Я безотрывно смотрел в окно с большим пальцем, стиснутым между зубами. Мне нечего было ему ответить. Ни единого слова.
— Не смей идти и просить у неё денег, тебе ясно? Ты себя в это втянул, вот сам и разбирайся. Ты — взрослый человек. Время платить за свои ошибки.
Глава 14
— Ещё один заплатил за свои ошибки.
Доктор Гилберт поднёс газету ближе к моему лицу, с фотографией ещё одного повешенного где-то в Польше эсэсовца на первой странице. Я взглянул на имя, но не узнал его. Лицо повешенного было на удивление умиротворенным, и глубоко внутри я надеялся, что он умер мгновенно и безболезненно.
— Вам станет от этого легче? — Я поднял глаза на психиатра, стоявшего надо мной, пока я сидел на своей кровати. Не было у меня сегодня настроения с ним спорить, потому-то я и закончил свой вопрос тем же спокойным голосом. — Когда вы меня повесите? Вам лично от этого станет легче?
— Да, — ответил он без секунды промедления. — Когда всех вас хорошенько вздёрнут, мне станет намного легче. У меня даже уже бутылка шампанского заготовлена по такому случаю.
Я мягко усмехнулся, снова опуская глаза.
— Знаете, кого вы мне напоминаете? Рейнхарда Гейдриха. Это в его духе, сказать что-то подобное. Он всегда праздновал смерть.
— Не смейте сравнивать меня с этим бездушным убийцей!
— А в чем разница между вами двумя? Только цвет вашей формы.
Я взглянул на него, улыбаясь. Было очевидно, что он изо всех сил боролся с желанием ударить меня по лицу.
— Мы вершим правосудие, — проговорил он сквозь стиснутые зубы.
— И это он тоже говорил.
— Да это же вы, кто стал на его пост! Ну и как, вам нравилось людей вешать?
— Нет. Конечно же нет. Я напивался постоянно только потому, что это хоть как-то помогало мне справиться со всем, а не потому, что я праздновал, — спокойно ответил я. — Не нужно нас всех ставить в один ряд, думая, что мы все одинаковые, с одинаковыми мыслями и чувствами. Мы все — очень разные люди, доктор Гилберт. Как и вы. Вам вот, например, приносит удовольствие совать все эти фотографии мне под нос — что-то, чем гестапо раньше увлекалось. А вот парень, что приставлен охранником к моей двери, делит со мной те крохи, что ему присылает его семья. Это вопрос человеческого достоинства, как каждый из нас выбирает себя вести, и только.
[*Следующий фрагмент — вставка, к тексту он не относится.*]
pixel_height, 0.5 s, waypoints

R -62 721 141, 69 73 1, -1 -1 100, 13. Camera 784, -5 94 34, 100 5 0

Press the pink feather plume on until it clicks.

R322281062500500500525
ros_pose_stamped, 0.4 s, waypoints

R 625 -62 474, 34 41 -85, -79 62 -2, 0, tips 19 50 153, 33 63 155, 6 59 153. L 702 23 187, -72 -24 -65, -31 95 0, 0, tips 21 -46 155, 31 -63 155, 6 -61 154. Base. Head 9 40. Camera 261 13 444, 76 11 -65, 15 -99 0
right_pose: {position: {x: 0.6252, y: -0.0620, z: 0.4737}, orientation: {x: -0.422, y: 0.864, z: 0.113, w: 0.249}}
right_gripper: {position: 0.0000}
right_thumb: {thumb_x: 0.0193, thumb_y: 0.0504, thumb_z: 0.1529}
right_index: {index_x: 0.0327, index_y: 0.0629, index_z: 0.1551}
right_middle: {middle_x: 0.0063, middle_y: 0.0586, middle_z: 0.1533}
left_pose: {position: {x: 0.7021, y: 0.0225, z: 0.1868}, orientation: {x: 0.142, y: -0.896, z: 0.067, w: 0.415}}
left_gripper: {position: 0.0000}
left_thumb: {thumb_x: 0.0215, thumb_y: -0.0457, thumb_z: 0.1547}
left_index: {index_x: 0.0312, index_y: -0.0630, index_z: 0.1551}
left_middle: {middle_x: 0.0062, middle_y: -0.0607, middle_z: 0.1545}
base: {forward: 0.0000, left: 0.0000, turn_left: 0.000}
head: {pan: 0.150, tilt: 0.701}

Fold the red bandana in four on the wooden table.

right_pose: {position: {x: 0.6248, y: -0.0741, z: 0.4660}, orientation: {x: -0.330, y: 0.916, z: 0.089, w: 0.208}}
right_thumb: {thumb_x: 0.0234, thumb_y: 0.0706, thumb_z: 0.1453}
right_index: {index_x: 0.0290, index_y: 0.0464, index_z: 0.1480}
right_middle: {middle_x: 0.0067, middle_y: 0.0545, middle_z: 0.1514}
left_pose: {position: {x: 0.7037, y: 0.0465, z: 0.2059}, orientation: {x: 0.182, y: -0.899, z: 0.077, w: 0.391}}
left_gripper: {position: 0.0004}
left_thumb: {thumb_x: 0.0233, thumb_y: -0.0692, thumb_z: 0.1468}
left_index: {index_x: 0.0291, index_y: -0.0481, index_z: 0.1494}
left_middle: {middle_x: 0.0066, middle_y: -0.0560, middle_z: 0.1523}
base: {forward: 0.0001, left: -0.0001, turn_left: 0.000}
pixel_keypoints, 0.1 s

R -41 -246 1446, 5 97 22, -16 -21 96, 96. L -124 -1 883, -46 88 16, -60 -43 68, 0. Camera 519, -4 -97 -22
Он буравил меня своим тяжёлым взглядом какое-то время, затем развернулся, чтобы уйти, но у двери все же повернулся и сказал:
— Нет у вас права учить меня, что такое человеческое достоинство.
— Я не думаю, что у них есть право сделать что-то подобное, Эрнст.
Я бросил на Лизель скептический взгляд, от чего она виновато опустила глаза.
— Доллфусс имеет право делать все, что ему заблагорассудится. Он воображает себя вторым Муссолини, этот кусок… — Я быстро поджал губы, чтобы не выругаться при жене.
Элизабет, похоже, не сильно расстроилась, услышав новости о том, что я лишился работы. Она была так рада моему возвращению, что ей и дела не было до того, что нам нужно было съехать с квартиры всего через несколько дней. Я, по правде говоря, тоже обрадовался, увидев, как её лицо засияло самой радостной улыбкой, как только она увидела меня стоящим в дверях и бросилась мне на шею. Она оказалась идеальной женой, Лизель — любящей, преданной и готовой меня поддержать, когда я больше всего в этом нуждался.
«Может, Гиммлер и оказал мне большую услугу, заставив меня жениться, — думал я, изучая потолок бессонной ночью, пока Лизель безмятежно спала у меня на руке. — И может был в этом определённый смысл — заставлять членов СС жениться исключительно на тех, кто горячо поддерживал партию, а того лучше, на выпускницах Лиги германских девушек».
В конце концов, Лизель не стала кричать и обвинять партию во всех наших бедах, в отличие от моего отца, а напротив, заявила гордым тоном, что я пострадал за благое дело, и что она была более чем уверена, что это была временная ситуация, и что я обязательно найду из неё выход. А до тех пор мы могли жить в доме её родителей, которые будут нас обоих содержать.
Я невольно поморщился при мысли о переезде к моим свекрам. Не то, чтобы они были плохими людьми, вовсе нет; я был даже благодарен, что они щедро согласились предоставить нам крышу над головой, но все же… Мне, с моей любовью к свободе и праву приходить и уходить куда я захочу и с кем я захочу, теперь прийдется жить под их неустанным надзором и контролем. Мне придётся спрашивать у них деньги, и что ещё хуже, отчитываться, куда я их трачу.